Always confusion with the transpose


in some layer with m units and n input values, we have a matrix w with the dimensions (m, n). For example, let us have 3 input values x and 4 units, then our matrix w for this layer has 4 rows and 3 columns.

Now when we multiply this matrix with the vector of the x values, we need to transpose the matrix w, so that the dimensions match with the x vector. (Actually, we are transposing the single elements w_i (for each unit i), which are vectors. But I think you know what I mean.)

My first problem is that it seems to be inconsistent how this is organised. IIRC, in the MLS it was just the other way round. Instead of transposing w, we transposed the x vector.

However, it would be more readable and understandable if we could avoid using the transpose operation at all. So why don’t we organise our w matrix right from the start the other way round? Do I oversee something?

Best regards

Hello @Matthias_Kleine,

DLS Notation check first. If you check out the Standard notations for Deep Learning.pdf downloadable in this post, you will find the definition for X and W are:

X \in \mathbb{R}^{n_x \times m} where n_x is the input size.
W^{[l]} \in \mathbb{R}^{n^{[l]} \times n^{[l-1]}} where n^{[l]} is the number of units in layer l

So when we multiply them together, we only need W^{[1]}X without any transpose.

You can also see this in the video below



what probably confuses me is that usually when I use Pandas, the single “data points” are organized as rows, and the single features are the columns.

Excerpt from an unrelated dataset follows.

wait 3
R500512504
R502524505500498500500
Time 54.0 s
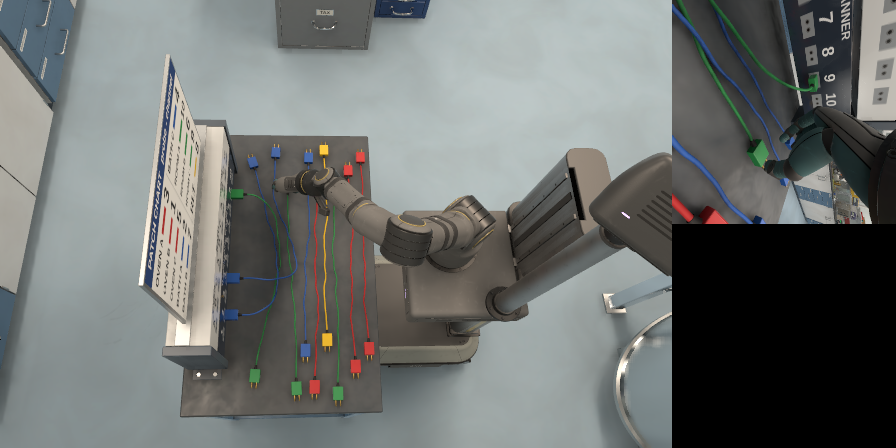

For example in the Titanic data set, each single person is a row, and the attributes like “sex”, “age” asf. are the columns.

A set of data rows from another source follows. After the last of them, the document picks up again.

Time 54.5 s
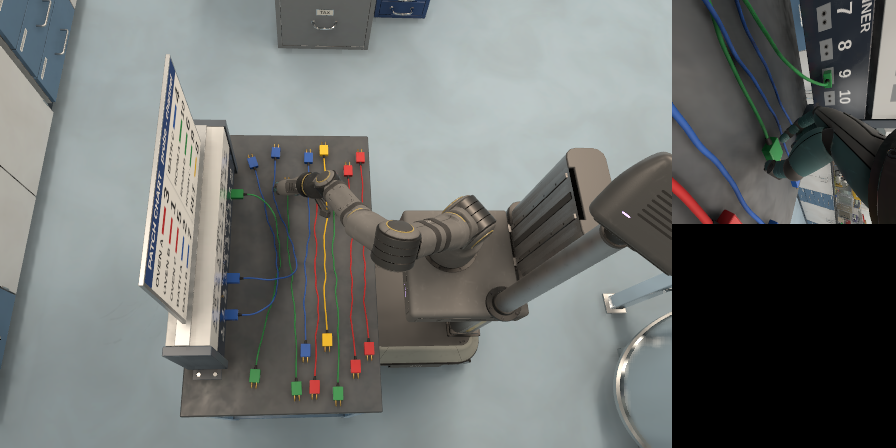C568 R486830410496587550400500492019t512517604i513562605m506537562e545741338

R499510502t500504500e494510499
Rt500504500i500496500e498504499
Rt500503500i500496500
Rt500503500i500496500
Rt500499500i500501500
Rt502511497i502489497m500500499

But Andrew organises this just the other way round for the training samples:


Is there any special reason for this?

(The screenshot that you give above must be out of one of the future videos, which I didn’t view yet … could you add the video link?)

Best regards

Hello @Matthias_Kleine,

Here is the link. It’s in Course 1 Week 4.

Yes, it’s very common to have rows for samples and columns for features, so to adapt that kind of data to the DLS, my suggestion is to transpose your X once right before DLS-related code starts. Since I wasn’t in the discussion of deciding the notation, I can’t explain it. However, it is a valid notation and more importantly, it is the same and default notation in the DLS.


PS: Sounds like you are already playing with some data, and have fun with that :wink:

As Raymond says, all these decisions are just that: decisions. You can make them in different ways and, of course, lots of consequences flow from those decisions. Prof Ng is the boss here, so he gets to make the decisions and we just have to pay attention and understand the way he is defining everything.

When you finish the classes and start to do things on your own, then you can make your own decisions. But note that you probably will also be using packages and frameworks like Pandas, TensorFlow, PyTorch etc, so you have to understand the definitons of their various APIs. When you get to dealing with images, then in addition to the “samples” dimension, you also have to deal the position of the “channels” dimension. TF e.g. supports either “channels first” or “channels last” mode. Not sure whether PyTorch also allows the flexibility. If you stick around through DLS C4 to learn about ConvNets (highly recommended!), you’ll see that there Prof Ng switches to using “samples first” and “channels last” orientation, whereas he chooses “samples last” here in C1 and C2 when we are dealing with Feed Forward Networks.